Hence, to have a diversified portfolio with exposure to all sectors of the economy, you should invest in a combination of large, mid, and small cap funds.

Build a Diversified Portfolio to Achieve Your Financial Goals

We have discussed the meaning of large, mid, and small cap funds, their differences, and why you should have all three in your investment portfolio. But which large, mid, and small cap funds should you select and what should be the proportion of each category in your portfolio? 

To understand this, you should work with an investment expert. They can help you list your financial goals, prepare a goal plan, and recommend the appropriate large, mid, and small cap funds to achieve the financial goals. Along with the mutual funds’ recommendation, they can do the regular review to track the progress, and handhold you throughout the financial planning journey till the financial goals are achieved.

FAQs

What Are the Options for an Investor to Invest in Large, Mid, and Small Cap Mutual Funds?

An investor can invest in large, mid, and small cap mutual funds in the following three ways: active funds, index funds, and exchange-traded funds (ETFs). Active funds and index funds offer the systematic investment plan (SIP) route. In an active fund, the fund manager decides which stocks to buy and sell, the quantity, and the price. The fund manager aims to outperform the benchmark with active management.

In an index fund, the fund manager invests in all the benchmark index constituents as per their weightage in the index.

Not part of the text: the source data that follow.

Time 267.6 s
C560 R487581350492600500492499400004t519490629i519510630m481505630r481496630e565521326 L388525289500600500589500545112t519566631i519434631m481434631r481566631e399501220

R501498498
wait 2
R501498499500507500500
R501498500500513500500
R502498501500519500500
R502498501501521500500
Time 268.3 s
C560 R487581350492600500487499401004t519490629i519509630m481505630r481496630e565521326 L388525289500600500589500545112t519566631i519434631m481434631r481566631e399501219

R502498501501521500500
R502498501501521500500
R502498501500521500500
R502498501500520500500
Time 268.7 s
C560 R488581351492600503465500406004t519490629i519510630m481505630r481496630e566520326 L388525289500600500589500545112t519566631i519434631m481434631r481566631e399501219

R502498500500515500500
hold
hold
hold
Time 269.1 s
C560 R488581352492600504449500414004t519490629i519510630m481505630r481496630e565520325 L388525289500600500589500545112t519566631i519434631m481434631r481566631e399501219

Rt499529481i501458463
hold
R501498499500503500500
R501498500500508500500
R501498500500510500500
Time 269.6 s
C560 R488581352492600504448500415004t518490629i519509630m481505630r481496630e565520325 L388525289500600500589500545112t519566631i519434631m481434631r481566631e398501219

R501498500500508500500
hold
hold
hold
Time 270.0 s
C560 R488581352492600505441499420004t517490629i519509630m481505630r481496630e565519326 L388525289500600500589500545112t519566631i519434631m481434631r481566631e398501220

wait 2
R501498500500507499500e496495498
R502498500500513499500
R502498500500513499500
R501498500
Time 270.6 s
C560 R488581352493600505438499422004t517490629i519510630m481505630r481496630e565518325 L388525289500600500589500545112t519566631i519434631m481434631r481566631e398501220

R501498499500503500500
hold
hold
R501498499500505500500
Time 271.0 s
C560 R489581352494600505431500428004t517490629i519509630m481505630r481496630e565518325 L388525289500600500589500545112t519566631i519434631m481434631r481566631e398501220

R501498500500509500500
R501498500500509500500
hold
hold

Index funds have the benefits of low cost, simplicity, and benchmark returns (after accounting for expense ratio and tracking error).

Which Indices Can Provide an Investor Exposure to Large, Mid, and Small Cap Stocks?

An investor can get exposure to different categories of stocks through the following indices:

  • Large cap stocks: Nifty 50, Nifty Next 50, and Nifty 100 indices
  • Mid cap stocks: Nifty Midcap 150 Index
  • Small cap stocks: Nifty Smallcap 250 Index

The Nifty LargeMidcap250 Index can provide exposure to large and mid cap stocks through a single index. The Nifty MidSmallCap 400 Index can provide exposure to mid and small cap stocks through a single index. The Nifty 500 Index can provide exposure to large, mid, and small cap stocks through a single index.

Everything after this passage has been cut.